On line 40 we do the check for when to flip the direction.
On line 70 we multiply by two if the flag is 1.
On line 80 we devide by two if the flag is -1.
The effect we’re looking for is to make one light to the left (then the right) light up.

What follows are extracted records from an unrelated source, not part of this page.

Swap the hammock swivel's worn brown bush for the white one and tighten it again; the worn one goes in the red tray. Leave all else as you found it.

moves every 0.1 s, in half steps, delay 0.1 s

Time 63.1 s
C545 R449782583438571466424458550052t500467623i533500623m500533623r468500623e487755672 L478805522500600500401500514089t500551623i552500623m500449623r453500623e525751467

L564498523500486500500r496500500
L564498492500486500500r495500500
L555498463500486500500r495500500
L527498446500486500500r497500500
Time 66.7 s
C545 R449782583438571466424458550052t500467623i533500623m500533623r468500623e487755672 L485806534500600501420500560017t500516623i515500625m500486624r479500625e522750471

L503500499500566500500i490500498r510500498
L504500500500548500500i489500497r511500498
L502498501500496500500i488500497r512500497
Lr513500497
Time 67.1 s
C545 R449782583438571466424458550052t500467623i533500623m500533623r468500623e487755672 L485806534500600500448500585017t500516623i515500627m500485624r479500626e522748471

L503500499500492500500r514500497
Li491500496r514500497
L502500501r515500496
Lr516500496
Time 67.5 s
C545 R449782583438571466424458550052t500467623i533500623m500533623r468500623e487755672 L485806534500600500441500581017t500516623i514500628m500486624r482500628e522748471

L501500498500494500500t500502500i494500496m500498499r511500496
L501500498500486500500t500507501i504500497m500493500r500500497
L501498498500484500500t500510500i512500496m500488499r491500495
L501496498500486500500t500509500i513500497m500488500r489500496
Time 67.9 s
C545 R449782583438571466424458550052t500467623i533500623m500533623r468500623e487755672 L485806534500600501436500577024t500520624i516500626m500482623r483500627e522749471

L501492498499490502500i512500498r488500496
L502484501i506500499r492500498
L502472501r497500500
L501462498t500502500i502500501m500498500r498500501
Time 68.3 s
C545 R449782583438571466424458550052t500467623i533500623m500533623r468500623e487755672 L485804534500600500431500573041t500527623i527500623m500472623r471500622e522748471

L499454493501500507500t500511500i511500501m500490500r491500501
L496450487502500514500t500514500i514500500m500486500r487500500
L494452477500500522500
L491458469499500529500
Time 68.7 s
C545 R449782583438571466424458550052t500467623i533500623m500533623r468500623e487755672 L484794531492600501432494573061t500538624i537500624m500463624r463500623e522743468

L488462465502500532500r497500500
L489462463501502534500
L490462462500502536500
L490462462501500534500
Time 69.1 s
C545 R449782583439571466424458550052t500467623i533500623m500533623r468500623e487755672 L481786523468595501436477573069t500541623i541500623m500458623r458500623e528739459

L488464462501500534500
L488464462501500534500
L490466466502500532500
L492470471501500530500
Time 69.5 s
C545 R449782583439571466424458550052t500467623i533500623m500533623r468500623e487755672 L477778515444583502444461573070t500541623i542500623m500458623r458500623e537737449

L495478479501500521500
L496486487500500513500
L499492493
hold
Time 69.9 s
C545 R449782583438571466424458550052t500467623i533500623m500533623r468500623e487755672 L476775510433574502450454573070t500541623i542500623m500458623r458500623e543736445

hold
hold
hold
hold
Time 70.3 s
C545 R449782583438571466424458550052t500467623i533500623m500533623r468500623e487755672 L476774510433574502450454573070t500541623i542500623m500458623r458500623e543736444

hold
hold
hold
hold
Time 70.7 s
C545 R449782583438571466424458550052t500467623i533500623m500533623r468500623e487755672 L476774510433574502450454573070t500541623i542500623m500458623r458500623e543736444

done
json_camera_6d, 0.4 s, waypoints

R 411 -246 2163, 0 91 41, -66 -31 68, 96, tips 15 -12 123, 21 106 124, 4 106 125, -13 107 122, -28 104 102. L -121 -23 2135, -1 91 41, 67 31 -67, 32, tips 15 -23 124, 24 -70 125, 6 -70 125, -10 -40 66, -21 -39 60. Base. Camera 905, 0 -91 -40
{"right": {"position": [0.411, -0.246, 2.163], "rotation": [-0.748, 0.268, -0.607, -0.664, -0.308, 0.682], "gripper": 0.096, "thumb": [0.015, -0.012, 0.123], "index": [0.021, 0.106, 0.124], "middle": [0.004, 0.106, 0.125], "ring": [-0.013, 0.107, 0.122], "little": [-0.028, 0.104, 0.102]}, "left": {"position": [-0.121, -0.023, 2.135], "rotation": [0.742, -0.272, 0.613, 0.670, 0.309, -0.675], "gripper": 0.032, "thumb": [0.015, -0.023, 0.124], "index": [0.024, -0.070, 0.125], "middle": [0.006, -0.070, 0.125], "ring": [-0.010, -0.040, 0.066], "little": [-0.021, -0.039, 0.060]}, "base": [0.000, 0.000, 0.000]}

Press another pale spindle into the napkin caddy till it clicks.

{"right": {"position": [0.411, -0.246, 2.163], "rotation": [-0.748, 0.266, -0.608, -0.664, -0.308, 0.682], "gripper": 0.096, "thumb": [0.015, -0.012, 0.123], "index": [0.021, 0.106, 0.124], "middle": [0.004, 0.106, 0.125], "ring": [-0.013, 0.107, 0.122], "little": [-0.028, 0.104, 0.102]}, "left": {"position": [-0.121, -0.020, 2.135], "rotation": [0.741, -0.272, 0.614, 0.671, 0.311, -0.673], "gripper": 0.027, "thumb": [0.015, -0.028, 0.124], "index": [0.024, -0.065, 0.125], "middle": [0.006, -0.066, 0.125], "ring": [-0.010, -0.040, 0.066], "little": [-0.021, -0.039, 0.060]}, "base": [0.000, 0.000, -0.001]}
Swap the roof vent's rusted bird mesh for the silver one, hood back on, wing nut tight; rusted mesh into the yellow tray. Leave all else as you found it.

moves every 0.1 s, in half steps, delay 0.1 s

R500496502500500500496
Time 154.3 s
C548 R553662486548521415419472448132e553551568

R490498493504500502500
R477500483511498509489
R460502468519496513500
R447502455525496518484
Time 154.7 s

So we’re lighting up 1,2,4,8,16,32,64,128. Then we start dividing down: 64,32,16,8,4,2,1. Repeat.
In binary that would look like:
00000001
00000010
00000100
00001000
00010000
00100000
01000000
10000000
KIM-1 Assembly Version
We’ll do almost exactly the same thing for the assembly version. Again using a delay loop starting at $023D to slow it down so we can watch it work.
00B4 20 B400
PBUG for the PAL-1
PAL> U 0200
0200 A9 FF LDA #$FF
0202 8D 03 17 STA $1703
0205 A9 01 LDA #$01
0207 8D 02 17 STA $1702
020A 85 00 STA $00
020C A5 00 LDA $00
020E F0 11 BEQ $0221
0210 20 3D 02 JSR $023D
0213 AD 02 17 LDA $1702
0216 2A ROL A
0217 8D 02 17 STA $1702
021A C9 80 CMP #$80
021C F0 15 BEQ $0233
021E 4C 3A 02 JMP $023A
0221 18 CLC
0222 20 3D 02 JSR $023D
0225 AD 02 17 LDA $1702
0228 6A ROR A
0229 8D 02 17 STA $1702
022C C9 01 CMP #$01
022E F0 03 BEQ $0233
0230 4C 3A 02 JMP $023A
0233 18 CLC
0234 A5 00 LDA $00
0236 49 01 EOR #$01
0238 85 00 STA $00
023A 4C 0C 02 JMP $020C
023D A2 80 LDX #$80
023F A0 FF LDY #$FF
0241 88 DEY
0242 D0 FD BNE $0241
0244 CA DEX
0245 D0 FA BNE $0241
0247 60 RTS
There are quite a few ways we could do this differently. Since we’re slowing it down on purpose, spending a lot of time on making it faster doesn’t make much sense, but if you enjoy that sort of problem solving, knock yourself out.
So how’d we do?
Looks great!
Extra credit
Implement this on differnt 8 bit computers that have USR ports and let me know how you did!
Caution, the USR port on the Commodore PET has a slightly different layout, be careful.